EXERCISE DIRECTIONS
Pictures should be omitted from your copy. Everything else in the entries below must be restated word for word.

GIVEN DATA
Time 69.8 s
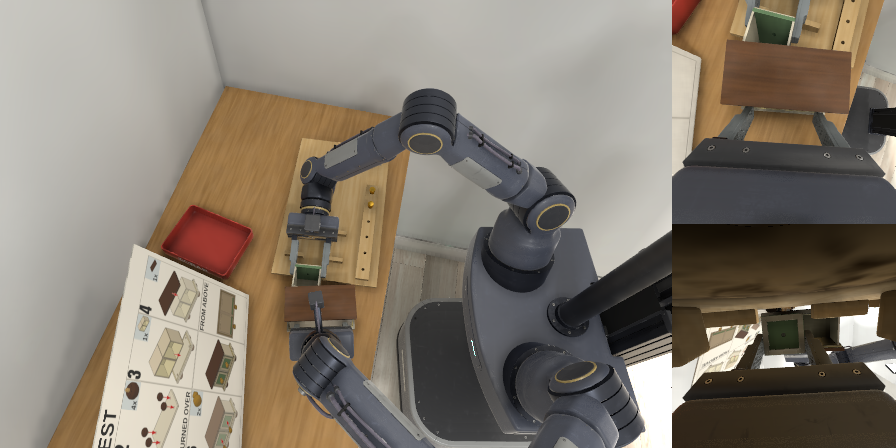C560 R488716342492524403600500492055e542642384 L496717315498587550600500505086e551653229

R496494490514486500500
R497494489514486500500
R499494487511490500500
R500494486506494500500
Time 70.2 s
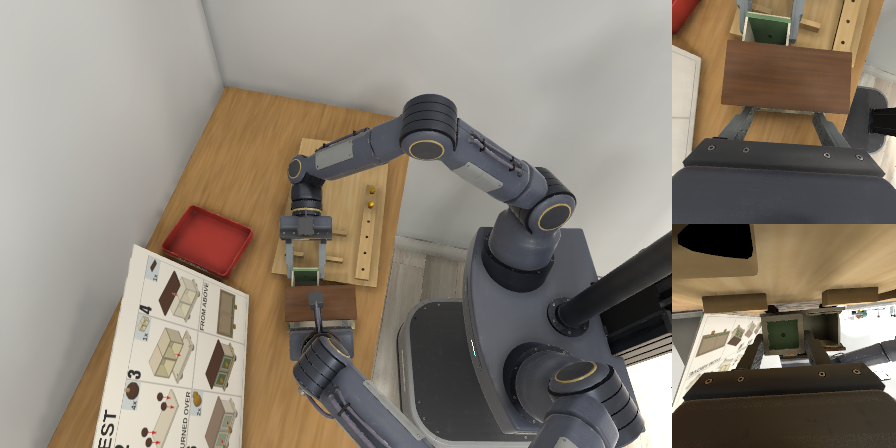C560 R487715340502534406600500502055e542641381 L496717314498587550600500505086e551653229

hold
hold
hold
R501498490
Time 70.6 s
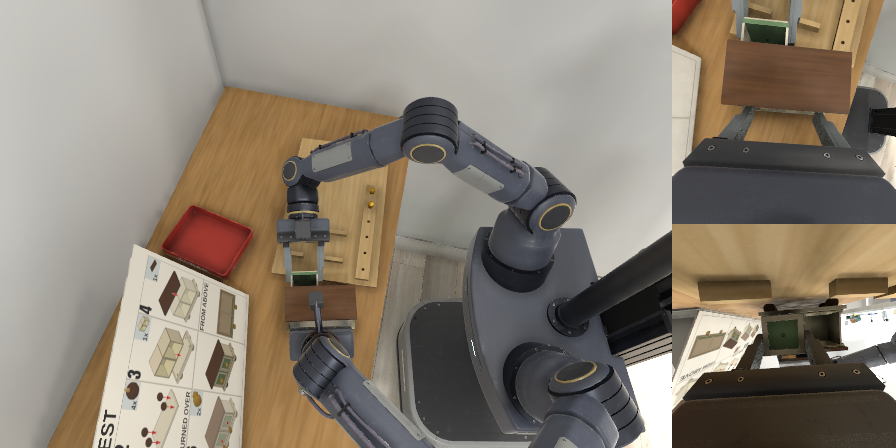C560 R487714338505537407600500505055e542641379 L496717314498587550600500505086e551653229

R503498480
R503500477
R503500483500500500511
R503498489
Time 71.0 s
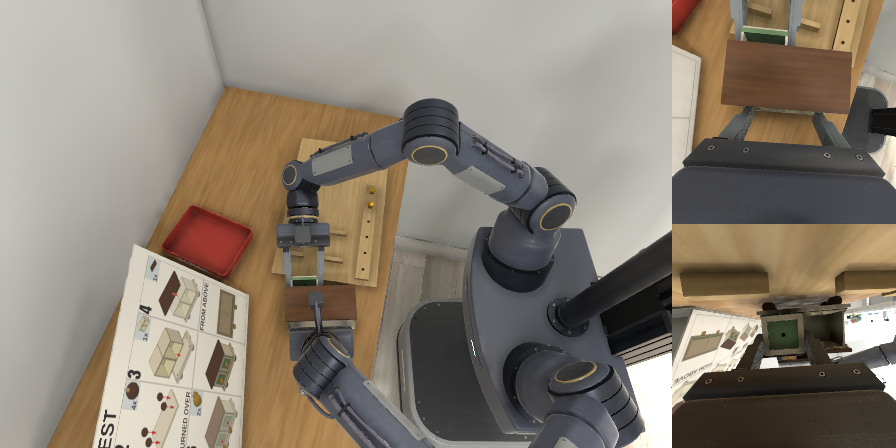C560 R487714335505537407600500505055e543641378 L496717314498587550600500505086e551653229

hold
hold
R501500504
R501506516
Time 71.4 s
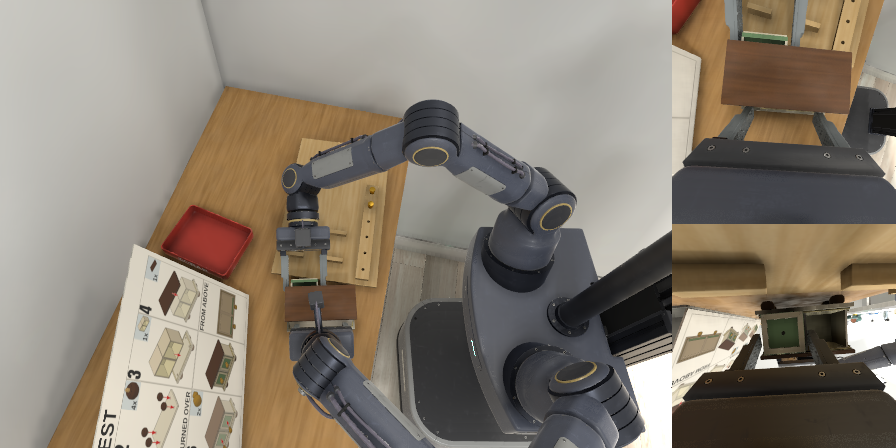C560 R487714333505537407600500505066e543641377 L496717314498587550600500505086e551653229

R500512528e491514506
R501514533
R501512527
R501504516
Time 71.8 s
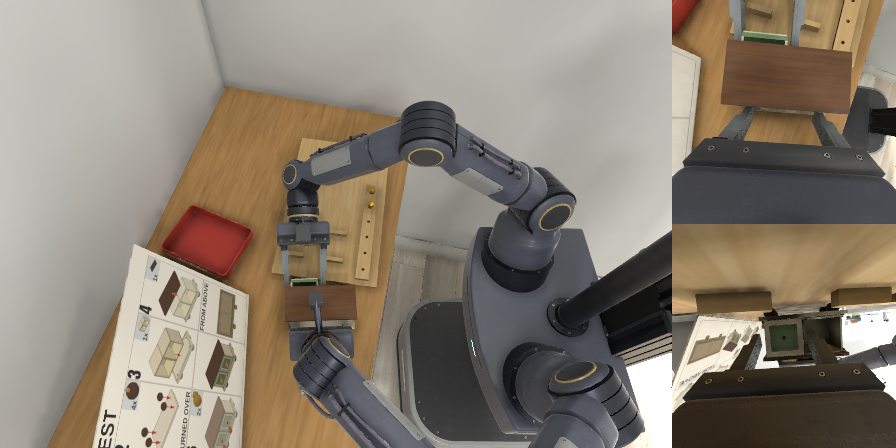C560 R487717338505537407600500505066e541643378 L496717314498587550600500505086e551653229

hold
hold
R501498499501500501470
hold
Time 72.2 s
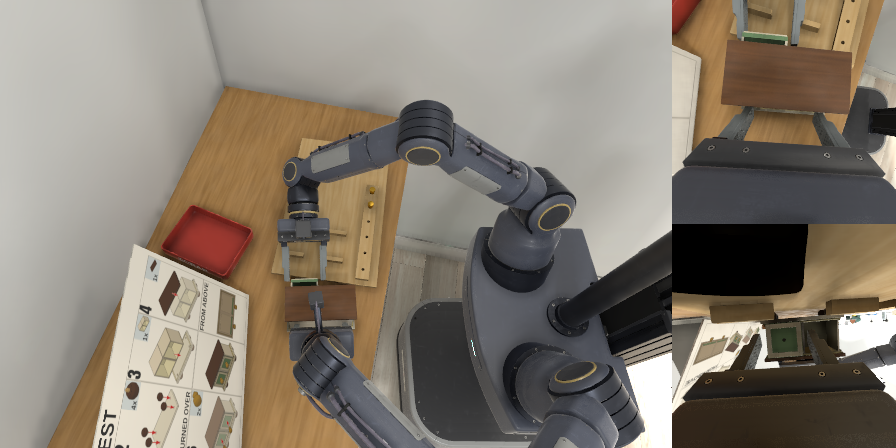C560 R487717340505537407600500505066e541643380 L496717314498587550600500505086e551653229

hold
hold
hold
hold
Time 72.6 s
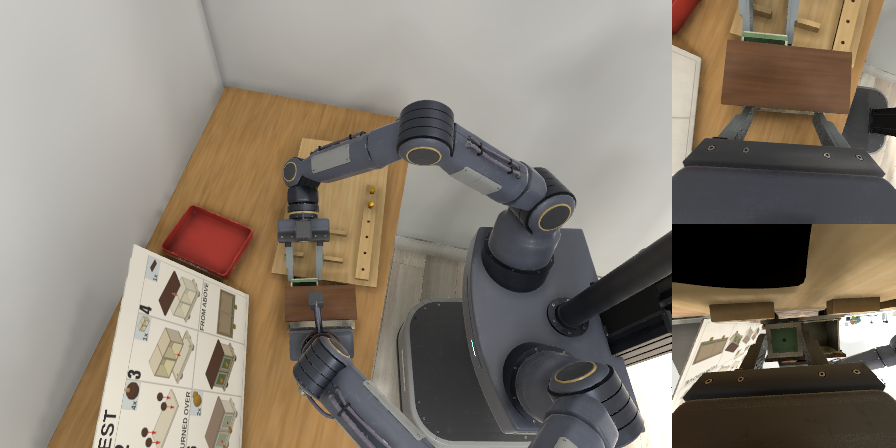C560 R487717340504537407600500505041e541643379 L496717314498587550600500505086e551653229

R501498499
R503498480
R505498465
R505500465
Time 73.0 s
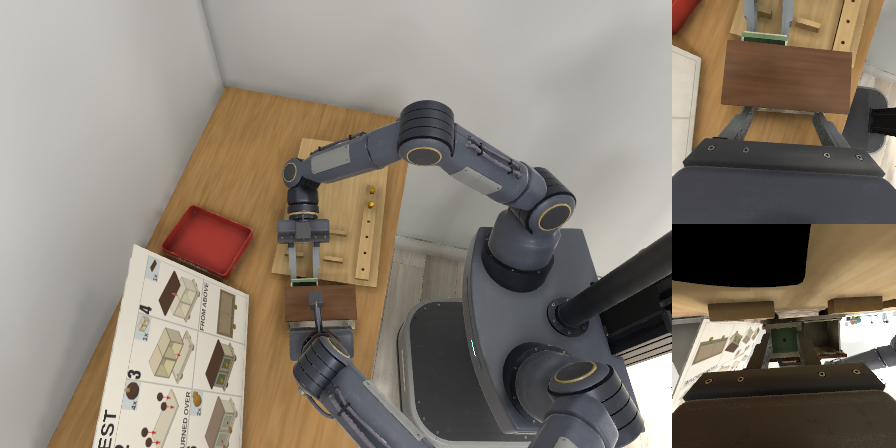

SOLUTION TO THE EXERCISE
Time 69.8 s
C560 R488716342492524403600500492055e542642384 L496717315498587550600500505086e551653229

R496494490514486500500
R497494489514486500500
R499494487511490500500
R500494486506494500500
Time 70.2 s
C560 R487715340502534406600500502055e542641381 L496717314498587550600500505086e551653229

hold
hold
hold
R501498490
Time 70.6 s
C560 R487714338505537407600500505055e542641379 L496717314498587550600500505086e551653229

R503498480
R503500477
R503500483500500500511
R503498489
Time 71.0 s
C560 R487714335505537407600500505055e543641378 L496717314498587550600500505086e551653229

hold
hold
R501500504
R501506516
Time 71.4 s
C560 R487714333505537407600500505066e543641377 L496717314498587550600500505086e551653229

R500512528e491514506
R501514533
R501512527
R501504516
Time 71.8 s
C560 R487717338505537407600500505066e541643378 L496717314498587550600500505086e551653229

hold
hold
R501498499501500501470
hold
Time 72.2 s
C560 R487717340505537407600500505066e541643380 L496717314498587550600500505086e551653229

hold
hold
hold
hold
Time 72.6 s
C560 R487717340504537407600500505041e541643379 L496717314498587550600500505086e551653229

R501498499
R503498480
R505498465
R505500465
Time 73.0 s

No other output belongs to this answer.